5.3. DataparkSearch performance issues

The cache mode is the fastest DataparkSearch's storage mode. Use it if you need maximal search speed.

If your /var directory isn't changed since the indexing has been finished, you may disable file locking using "ColdVar yes" command placed in search.htm (or in searchd.conf, if searchd is used). This allow you to save some time on file locking.

Using UseCRC32URLId yes command (see Section 3.10.12>) allow to speed up indexing, but small number of collisions is possible, especially on large database.

5.3.1. searchd usage recommendation

If you plan use ispell data, synonym or stopword lists, it's recommended setup the searchd daemon for speed-up searches (See Section 5.4>). searchd daemon preload all these data and lists and holds them in memory. This reduce average search query execution time.

Also, searchd can preload url info data (20 bytes per URL indexed) and cache mode limits (4 or 8 bytes per URL depend on limit type). This allow reduce average search time.

5.3.2. Search results caching

Use "Cache yes" command in your search.htm template (or in searchd.conf file, if searchd is used) to enable search results cache. That allows to reduce significantly the answer time for repeating queries.

If you use search results caching, please note you need to empty var/cache directory after each indexing/reindexing.

5.3.3. Memory based filesystem (mfs) usage recommendation

If you use cache storage mode and you have enough RAM on your PC, you may place /usr/local/dpsearch/var directory on memory based filesystem (mfs). This allow speedup both indexing and searching.

If you haven't enough RAM to fit /usr/local/dpsearch/var, you may place on memory filesystem any of /usr/local/dpsearch/var/tree, /usr/local/dpsearch/var/url or /usr/local/dpsearch/var/store directories as well.

5.3.4. URLInfoSQL command

For dbmode cache, you may use URLInfoSQL no command to disable storing URL Info into SQL database. But using this command, you'll be unable to use limits by language and by Content-Type.

5.3.5. SRVInfoSQLcommand

With the SRVInfoSQL no command you can switch off storing auxiliary data into "srvinfo" SQL-table. In this case this table can not be used to load configuration with LoadServerTable command (See Section 3.8.1>).

5.3.6. MarkForIndex command

By default, DataparkSearch are marking all URLs selected for indexing as indexed for 4 hours. This prevent possible simultaneous indexing of the same URL by different indexer instance running. But for huge installation this feature can take some time for processing. You may switch off this markage using "MarkForIndex no" in your indexer.conf file.

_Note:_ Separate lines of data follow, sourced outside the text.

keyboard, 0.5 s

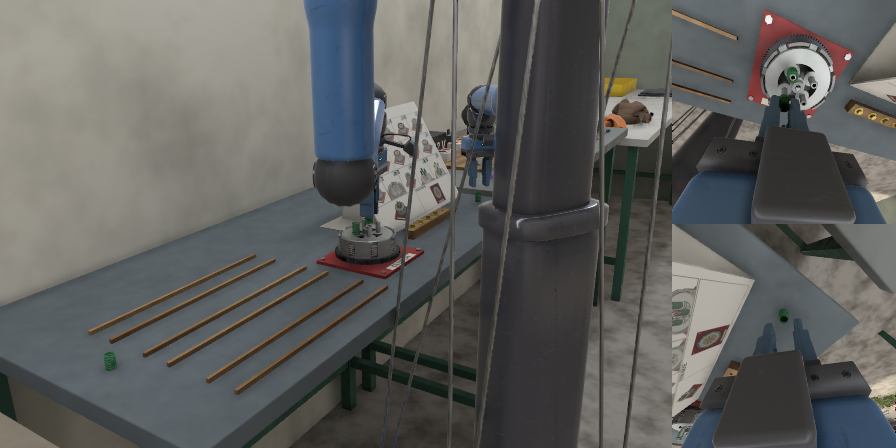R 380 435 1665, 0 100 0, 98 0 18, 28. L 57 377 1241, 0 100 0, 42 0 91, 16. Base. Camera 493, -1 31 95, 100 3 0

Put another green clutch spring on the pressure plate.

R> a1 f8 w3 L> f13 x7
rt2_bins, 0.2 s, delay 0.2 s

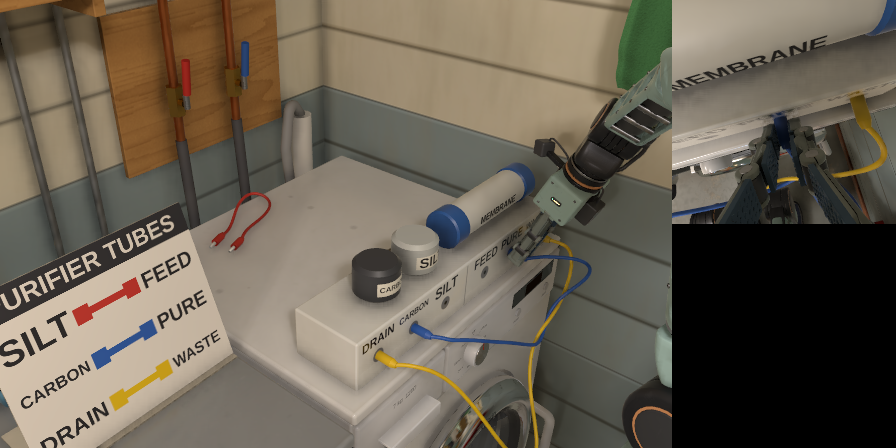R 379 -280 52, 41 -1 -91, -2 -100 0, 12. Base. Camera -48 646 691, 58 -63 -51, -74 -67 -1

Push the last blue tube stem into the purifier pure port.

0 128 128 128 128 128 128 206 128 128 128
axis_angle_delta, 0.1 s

5.3.7. CheckInsertSQL command

By default, DataparkSearch trying to insert data into SQL database regardless it's already present there. On some systems this raise some error loggings. To avoid such errors, you may enable additional checks, is the inserting data new, by specifying CheckInsertSQL yes command in your indexer.conf.

5.3.8. MySQL performance

MySQL users may declare DataparkSearch tables with DELAY_KEY_WRITE=1 option. This will make the updating of indexes faster, as these are not logged to disk until the file is closed. DELAY_KEY_WRITE excludes updating indexes on disk at all.

With it indexes are processed only in memory and written onto disk as last resort, command FLUSH TABLES or mysqld shutdown. This can take even minutes and impatient user can kill -9 mysql server and break index files with this. Another downside is that you should run myisamchk on these tables before you start mysqld to ensure that they are okay if something killed mysqld in the middle.

Because of it we didn't include this table option into default tables structure. However as the key information can always be generated from the data, you should not lose anything by using DELAY_KEY_WRITE. So, use this option for your own risk.

5.3.9. Asynchronous resolver library

Using c-ares, an asynchronous resolver library (dns/c-ares in FreeBSD ports collection), allow to perform DNS queries without blocking for every indexing thread. Please note, this also increase the number of concurrent queries to your DNS server.